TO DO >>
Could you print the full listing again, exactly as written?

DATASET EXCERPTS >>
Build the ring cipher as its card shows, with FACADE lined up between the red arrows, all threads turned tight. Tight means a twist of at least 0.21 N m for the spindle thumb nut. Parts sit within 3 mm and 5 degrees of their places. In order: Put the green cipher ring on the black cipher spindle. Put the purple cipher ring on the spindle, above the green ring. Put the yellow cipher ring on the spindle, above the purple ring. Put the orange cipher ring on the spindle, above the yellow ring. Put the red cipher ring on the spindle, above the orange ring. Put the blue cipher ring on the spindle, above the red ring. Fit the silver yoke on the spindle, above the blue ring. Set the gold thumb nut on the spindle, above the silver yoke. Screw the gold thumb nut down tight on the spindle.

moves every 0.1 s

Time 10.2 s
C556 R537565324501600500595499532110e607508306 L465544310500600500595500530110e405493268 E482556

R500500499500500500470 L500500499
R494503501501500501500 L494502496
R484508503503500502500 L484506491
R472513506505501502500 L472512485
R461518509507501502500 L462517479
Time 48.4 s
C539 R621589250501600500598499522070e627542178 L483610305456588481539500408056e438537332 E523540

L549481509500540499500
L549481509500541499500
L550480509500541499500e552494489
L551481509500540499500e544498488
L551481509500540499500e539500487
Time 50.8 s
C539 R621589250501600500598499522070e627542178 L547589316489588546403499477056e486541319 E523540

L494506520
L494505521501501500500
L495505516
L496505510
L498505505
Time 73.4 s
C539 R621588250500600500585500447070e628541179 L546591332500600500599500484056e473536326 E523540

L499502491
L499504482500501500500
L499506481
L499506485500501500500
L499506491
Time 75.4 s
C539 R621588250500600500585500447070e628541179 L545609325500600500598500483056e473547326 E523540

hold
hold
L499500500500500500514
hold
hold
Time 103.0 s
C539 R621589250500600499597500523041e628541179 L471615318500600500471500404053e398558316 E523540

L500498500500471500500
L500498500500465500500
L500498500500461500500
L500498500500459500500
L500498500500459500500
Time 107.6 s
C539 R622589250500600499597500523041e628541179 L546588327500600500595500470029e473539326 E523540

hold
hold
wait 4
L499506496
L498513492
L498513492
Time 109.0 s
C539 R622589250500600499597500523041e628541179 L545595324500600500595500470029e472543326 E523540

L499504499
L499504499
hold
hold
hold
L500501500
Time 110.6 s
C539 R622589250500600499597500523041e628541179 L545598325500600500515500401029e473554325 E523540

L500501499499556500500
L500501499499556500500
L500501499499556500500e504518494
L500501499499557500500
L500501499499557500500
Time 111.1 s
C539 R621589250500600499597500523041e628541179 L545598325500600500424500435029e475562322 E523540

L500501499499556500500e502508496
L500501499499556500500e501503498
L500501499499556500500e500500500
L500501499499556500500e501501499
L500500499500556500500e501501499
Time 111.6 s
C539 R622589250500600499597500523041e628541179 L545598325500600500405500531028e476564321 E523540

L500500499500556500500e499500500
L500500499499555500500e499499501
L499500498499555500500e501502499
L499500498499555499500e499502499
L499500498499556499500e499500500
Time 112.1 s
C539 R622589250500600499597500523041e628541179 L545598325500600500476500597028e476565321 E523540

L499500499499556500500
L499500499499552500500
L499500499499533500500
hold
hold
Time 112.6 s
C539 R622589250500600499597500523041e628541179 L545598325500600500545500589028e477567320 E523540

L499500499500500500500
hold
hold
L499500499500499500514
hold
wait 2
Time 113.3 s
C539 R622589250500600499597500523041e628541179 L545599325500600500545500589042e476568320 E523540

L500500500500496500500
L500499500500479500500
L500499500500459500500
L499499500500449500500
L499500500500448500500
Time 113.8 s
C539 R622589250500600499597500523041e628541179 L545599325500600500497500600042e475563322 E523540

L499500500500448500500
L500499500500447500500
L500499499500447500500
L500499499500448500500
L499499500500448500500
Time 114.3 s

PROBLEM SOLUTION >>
Build the ring cipher as its card shows, with FACADE lined up between the red arrows, all threads turned tight. Tight means a twist of at least 0.21 N m for the spindle thumb nut. Parts sit within 3 mm and 5 degrees of their places. In order: Put the green cipher ring on the black cipher spindle. Put the purple cipher ring on the spindle, above the green ring. Put the yellow cipher ring on the spindle, above the purple ring. Put the orange cipher ring on the spindle, above the yellow ring. Put the red cipher ring on the spindle, above the orange ring. Put the blue cipher ring on the spindle, above the red ring. Fit the silver yoke on the spindle, above the blue ring. Set the gold thumb nut on the spindle, above the silver yoke. Screw the gold thumb nut down tight on the spindle.

moves every 0.1 s

Time 10.2 s
C556 R537565324501600500595499532110e607508306 L465544310500600500595500530110e405493268 E482556

R500500499500500500470 L500500499
R494503501501500501500 L494502496
R484508503503500502500 L484506491
R472513506505501502500 L472512485
R461518509507501502500 L462517479
Time 48.4 s
C539 R621589250501600500598499522070e627542178 L483610305456588481539500408056e438537332 E523540

L549481509500540499500
L549481509500541499500
L550480509500541499500e552494489
L551481509500540499500e544498488
L551481509500540499500e539500487
Time 50.8 s
C539 R621589250501600500598499522070e627542178 L547589316489588546403499477056e486541319 E523540

L494506520
L494505521501501500500
L495505516
L496505510
L498505505
Time 73.4 s
C539 R621588250500600500585500447070e628541179 L546591332500600500599500484056e473536326 E523540

L499502491
L499504482500501500500
L499506481
L499506485500501500500
L499506491
Time 75.4 s
C539 R621588250500600500585500447070e628541179 L545609325500600500598500483056e473547326 E523540

hold
hold
L499500500500500500514
hold
hold
Time 103.0 s
C539 R621589250500600499597500523041e628541179 L471615318500600500471500404053e398558316 E523540

L500498500500471500500
L500498500500465500500
L500498500500461500500
L500498500500459500500
L500498500500459500500
Time 107.6 s
C539 R622589250500600499597500523041e628541179 L546588327500600500595500470029e473539326 E523540

hold
hold
wait 4
L499506496
L498513492
L498513492
Time 109.0 s
C539 R622589250500600499597500523041e628541179 L545595324500600500595500470029e472543326 E523540

L499504499
L499504499
hold
hold
hold
L500501500
Time 110.6 s
C539 R622589250500600499597500523041e628541179 L545598325500600500515500401029e473554325 E523540

L500501499499556500500
L500501499499556500500
L500501499499556500500e504518494
L500501499499557500500
L500501499499557500500
Time 111.1 s
C539 R621589250500600499597500523041e628541179 L545598325500600500424500435029e475562322 E523540

L500501499499556500500e502508496
L500501499499556500500e501503498
L500501499499556500500e500500500
L500501499499556500500e501501499
L500500499500556500500e501501499
Time 111.6 s
C539 R622589250500600499597500523041e628541179 L545598325500600500405500531028e476564321 E523540

L500500499500556500500e499500500
L500500499499555500500e499499501
L499500498499555500500e501502499
L499500498499555499500e499502499
L499500498499556499500e499500500
Time 112.1 s
C539 R622589250500600499597500523041e628541179 L545598325500600500476500597028e476565321 E523540

L499500499499556500500
L499500499499552500500
L499500499499533500500
hold
hold
Time 112.6 s
C539 R622589250500600499597500523041e628541179 L545598325500600500545500589028e477567320 E523540

L499500499500500500500
hold
hold
L499500499500499500514
hold
wait 2
Time 113.3 s
C539 R622589250500600499597500523041e628541179 L545599325500600500545500589042e476568320 E523540

L500500500500496500500
L500499500500479500500
L500499500500459500500
L499499500500449500500
L499500500500448500500
Time 113.8 s
C539 R622589250500600499597500523041e628541179 L545599325500600500497500600042e475563322 E523540

L499500500500448500500
L500499500500447500500
L500499499500447500500
L500499499500448500500
L499499500500448500500
Time 114.3 s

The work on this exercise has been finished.